Dans le collimateur de la Commission: les recettes publicitaires des groupes tirées des données de leurs utilisateurs -- le modèle de Facebook, Google ou Twitter -- ou les revenus provenant de la mise en relation d'internautes pour un service donné -- celui d'Airbnb ou Uber, par exemple. Même si l'initiative de la Commission n'est aucunement liée au scandale de Cambridge Analytica, elle survient au moment où Facebook est au cœur d'une tourmente mondiale depuis que cette société a été accusée d'avoir illégalement acquis les données de 50 millions d'utilisateurs du réseau social. Outre cette mesure « ciblée » de taxation du chiffre d'affaires des entreprises numériques, M. Moscovici a proposé une réforme de fond des règles relatives à l'imposition des sociétés, qui prendrait le relais de la première proposition de « court terme ». Cette proposition permettrait aux pays de l'UE de taxer les bénéfices qui sont réalisés sur leur territoire, même si une entreprise n'y est pas présente physiquement. Il s'agit d'établir un standard européen définissant la présence numérique des sociétés, pour mieux les imposer, à l'aide de trois critères: les revenus, le nombre d'utilisateurs et les contrats -publicitaires par exemple- signés avec une autre entreprise.

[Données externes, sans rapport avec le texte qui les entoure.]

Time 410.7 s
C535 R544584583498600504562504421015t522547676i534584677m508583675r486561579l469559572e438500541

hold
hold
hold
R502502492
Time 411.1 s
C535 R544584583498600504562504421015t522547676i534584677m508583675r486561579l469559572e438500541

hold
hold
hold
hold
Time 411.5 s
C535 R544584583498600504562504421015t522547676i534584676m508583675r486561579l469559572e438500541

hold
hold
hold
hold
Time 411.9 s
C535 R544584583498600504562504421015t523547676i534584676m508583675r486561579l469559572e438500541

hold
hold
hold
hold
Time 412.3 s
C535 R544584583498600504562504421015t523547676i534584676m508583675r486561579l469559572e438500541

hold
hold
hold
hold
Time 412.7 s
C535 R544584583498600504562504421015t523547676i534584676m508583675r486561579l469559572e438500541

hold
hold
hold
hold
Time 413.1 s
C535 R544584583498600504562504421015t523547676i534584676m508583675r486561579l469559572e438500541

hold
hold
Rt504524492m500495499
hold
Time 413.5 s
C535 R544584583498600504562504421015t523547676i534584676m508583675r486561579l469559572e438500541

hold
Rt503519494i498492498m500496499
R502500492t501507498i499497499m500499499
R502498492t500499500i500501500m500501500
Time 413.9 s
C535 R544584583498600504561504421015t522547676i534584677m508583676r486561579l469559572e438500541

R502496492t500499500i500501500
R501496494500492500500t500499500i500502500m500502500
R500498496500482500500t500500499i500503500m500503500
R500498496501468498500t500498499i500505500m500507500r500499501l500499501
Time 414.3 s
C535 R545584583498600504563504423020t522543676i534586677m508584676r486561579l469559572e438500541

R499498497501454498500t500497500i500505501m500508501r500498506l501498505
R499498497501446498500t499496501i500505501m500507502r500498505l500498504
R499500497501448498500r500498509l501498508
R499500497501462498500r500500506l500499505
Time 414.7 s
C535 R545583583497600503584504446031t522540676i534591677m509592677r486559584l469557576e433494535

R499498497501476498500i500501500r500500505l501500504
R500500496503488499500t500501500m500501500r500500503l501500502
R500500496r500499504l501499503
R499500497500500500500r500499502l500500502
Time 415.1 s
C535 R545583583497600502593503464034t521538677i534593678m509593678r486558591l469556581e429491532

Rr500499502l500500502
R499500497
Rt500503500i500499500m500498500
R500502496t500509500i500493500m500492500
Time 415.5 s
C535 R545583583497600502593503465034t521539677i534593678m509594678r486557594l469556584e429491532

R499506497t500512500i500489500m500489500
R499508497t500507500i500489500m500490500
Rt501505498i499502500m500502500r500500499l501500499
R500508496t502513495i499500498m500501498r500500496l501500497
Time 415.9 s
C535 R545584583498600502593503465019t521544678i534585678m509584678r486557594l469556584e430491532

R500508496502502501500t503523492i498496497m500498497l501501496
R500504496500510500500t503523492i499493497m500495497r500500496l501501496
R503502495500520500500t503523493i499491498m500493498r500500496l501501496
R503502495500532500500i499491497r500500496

Reste à savoir si les grands pays de l'UE parviendront à convaincre les plus petits Etats tels que l'Irlande, les Pays-Bas, le Luxembourg, accusés de tirer profit de leur fiscalité avantageuse vis-à-vis des entreprises. Dans l'Union en effet, toute réforme sur la fiscalité requiert l'unanimité. L'Irlande comme le Luxembourg ont déjà donné de la voix mercredi, en faisant savoir qu'ils étaient en faveur d'une solution commune avec les Etats-Unis. Quant aux principaux intéressés, les entreprises concernées, elles ont fustigé une taxe « discriminatoire et néfaste à l'économie numérique européenne », selon CCIA, un lobby des GAFA, dans un communiqué publié à Bruxelles.